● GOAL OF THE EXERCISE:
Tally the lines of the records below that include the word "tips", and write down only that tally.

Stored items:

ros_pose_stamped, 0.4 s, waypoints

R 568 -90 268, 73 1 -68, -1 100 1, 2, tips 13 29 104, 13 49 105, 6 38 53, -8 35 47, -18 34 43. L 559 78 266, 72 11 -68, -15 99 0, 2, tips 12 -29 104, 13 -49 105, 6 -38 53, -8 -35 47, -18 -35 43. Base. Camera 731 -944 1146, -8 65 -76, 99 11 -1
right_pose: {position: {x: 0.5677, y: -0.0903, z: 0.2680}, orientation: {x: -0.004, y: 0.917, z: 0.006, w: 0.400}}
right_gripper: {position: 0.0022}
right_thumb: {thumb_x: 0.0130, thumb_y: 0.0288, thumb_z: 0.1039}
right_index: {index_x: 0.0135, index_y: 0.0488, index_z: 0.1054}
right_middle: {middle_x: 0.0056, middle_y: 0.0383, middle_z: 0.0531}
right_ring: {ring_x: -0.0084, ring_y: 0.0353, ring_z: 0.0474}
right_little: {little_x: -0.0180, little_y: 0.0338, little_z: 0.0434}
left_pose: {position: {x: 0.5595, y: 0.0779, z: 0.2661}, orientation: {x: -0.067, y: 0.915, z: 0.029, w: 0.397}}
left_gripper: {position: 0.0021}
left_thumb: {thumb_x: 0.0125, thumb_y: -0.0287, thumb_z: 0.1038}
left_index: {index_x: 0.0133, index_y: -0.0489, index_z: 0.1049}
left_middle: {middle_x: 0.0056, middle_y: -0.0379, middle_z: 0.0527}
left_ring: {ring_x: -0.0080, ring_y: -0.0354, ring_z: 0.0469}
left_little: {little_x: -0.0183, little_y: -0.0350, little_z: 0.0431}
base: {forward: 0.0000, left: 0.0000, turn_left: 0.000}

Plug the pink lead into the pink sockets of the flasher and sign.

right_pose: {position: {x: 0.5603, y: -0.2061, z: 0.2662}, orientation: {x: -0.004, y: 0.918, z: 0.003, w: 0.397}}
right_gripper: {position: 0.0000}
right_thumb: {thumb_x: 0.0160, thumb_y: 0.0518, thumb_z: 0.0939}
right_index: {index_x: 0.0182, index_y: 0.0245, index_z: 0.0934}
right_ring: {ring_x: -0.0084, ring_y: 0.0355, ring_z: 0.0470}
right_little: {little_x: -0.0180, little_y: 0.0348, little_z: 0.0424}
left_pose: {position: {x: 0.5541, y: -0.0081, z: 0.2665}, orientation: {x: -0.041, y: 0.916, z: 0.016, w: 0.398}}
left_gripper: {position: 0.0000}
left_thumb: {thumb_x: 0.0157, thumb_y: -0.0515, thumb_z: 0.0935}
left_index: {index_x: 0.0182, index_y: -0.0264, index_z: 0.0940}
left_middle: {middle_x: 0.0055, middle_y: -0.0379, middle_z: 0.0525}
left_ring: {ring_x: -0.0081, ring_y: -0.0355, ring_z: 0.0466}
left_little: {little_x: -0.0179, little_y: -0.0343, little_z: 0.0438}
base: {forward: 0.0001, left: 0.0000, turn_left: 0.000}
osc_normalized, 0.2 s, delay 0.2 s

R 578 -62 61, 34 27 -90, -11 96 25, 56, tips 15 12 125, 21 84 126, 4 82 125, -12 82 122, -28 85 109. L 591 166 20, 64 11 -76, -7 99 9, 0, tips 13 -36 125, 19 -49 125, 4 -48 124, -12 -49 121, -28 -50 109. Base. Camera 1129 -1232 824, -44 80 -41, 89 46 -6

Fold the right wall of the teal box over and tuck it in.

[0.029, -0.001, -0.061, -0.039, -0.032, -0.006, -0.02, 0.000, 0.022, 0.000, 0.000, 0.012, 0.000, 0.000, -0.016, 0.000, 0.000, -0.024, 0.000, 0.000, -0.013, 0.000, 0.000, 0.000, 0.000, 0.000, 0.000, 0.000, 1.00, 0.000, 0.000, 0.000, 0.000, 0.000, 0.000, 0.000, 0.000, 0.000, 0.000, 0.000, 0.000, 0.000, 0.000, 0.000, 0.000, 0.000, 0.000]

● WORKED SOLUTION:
2